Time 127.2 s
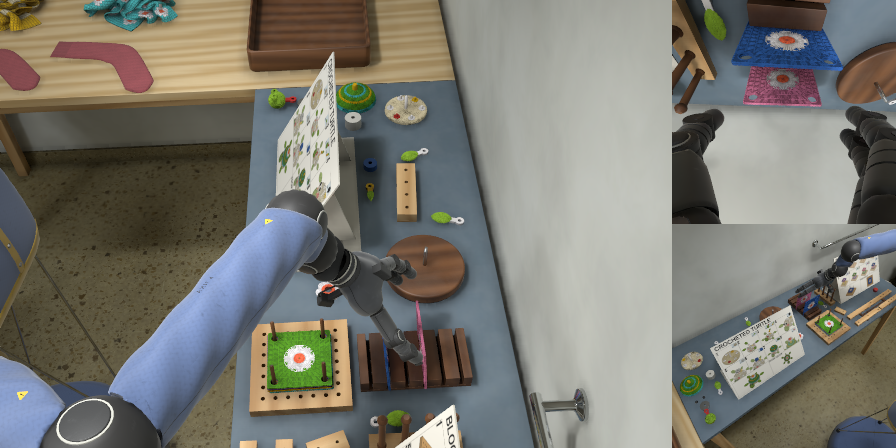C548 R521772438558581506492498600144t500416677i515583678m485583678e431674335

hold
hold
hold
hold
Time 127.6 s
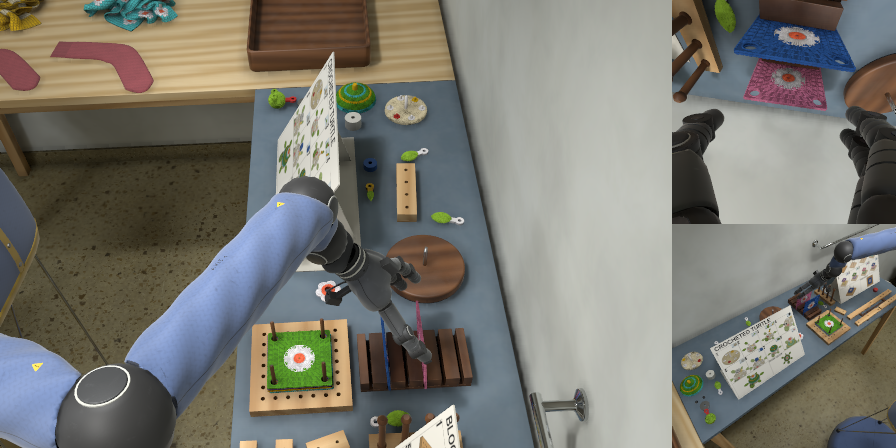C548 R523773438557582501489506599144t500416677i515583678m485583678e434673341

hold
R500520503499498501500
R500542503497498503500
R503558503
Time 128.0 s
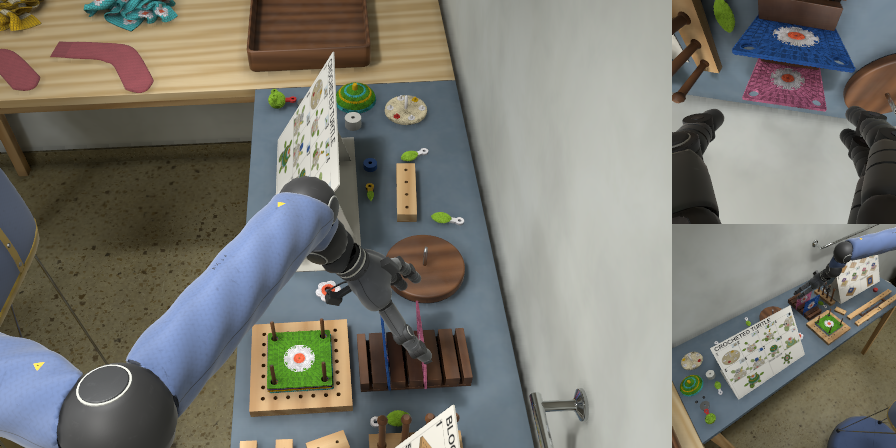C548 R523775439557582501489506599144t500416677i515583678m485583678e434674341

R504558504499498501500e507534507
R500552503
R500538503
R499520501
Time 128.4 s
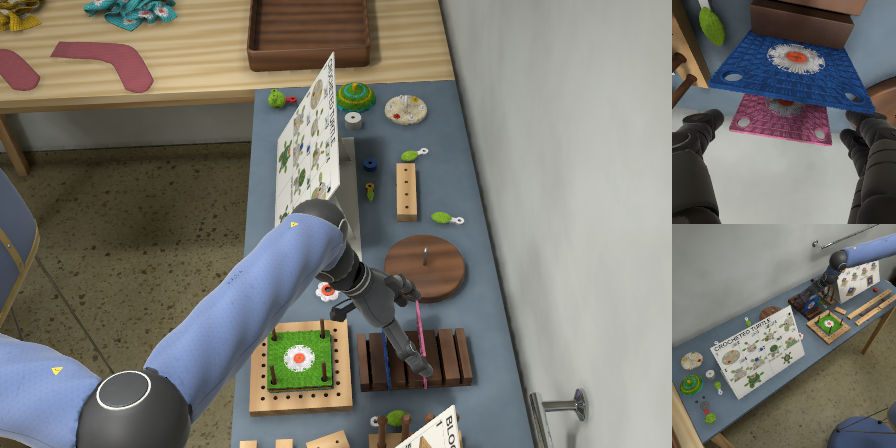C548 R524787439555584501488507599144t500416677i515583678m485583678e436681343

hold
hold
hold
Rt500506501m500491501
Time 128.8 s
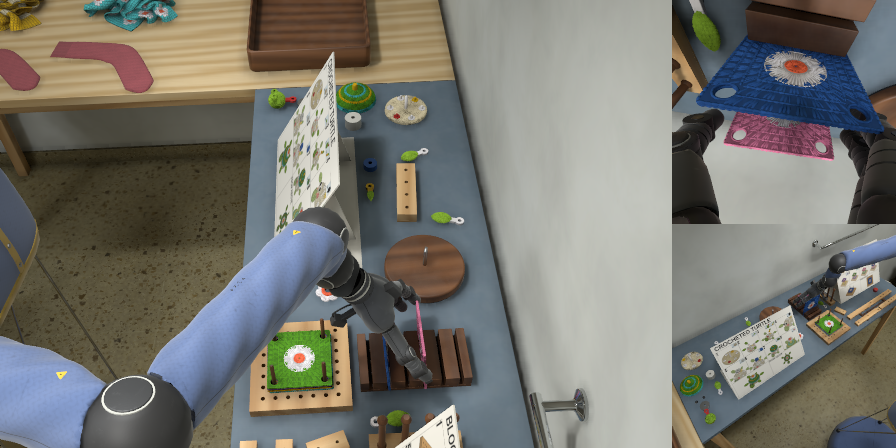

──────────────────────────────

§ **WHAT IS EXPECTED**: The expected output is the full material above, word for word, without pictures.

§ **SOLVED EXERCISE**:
Time 127.2 s
C548 R521772438558581506492498600144t500416677i515583678m485583678e431674335

hold
hold
hold
hold
Time 127.6 s
C548 R523773438557582501489506599144t500416677i515583678m485583678e434673341

hold
R500520503499498501500
R500542503497498503500
R503558503
Time 128.0 s
C548 R523775439557582501489506599144t500416677i515583678m485583678e434674341

R504558504499498501500e507534507
R500552503
R500538503
R499520501
Time 128.4 s
C548 R524787439555584501488507599144t500416677i515583678m485583678e436681343

hold
hold
hold
Rt500506501m500491501
Time 128.8 s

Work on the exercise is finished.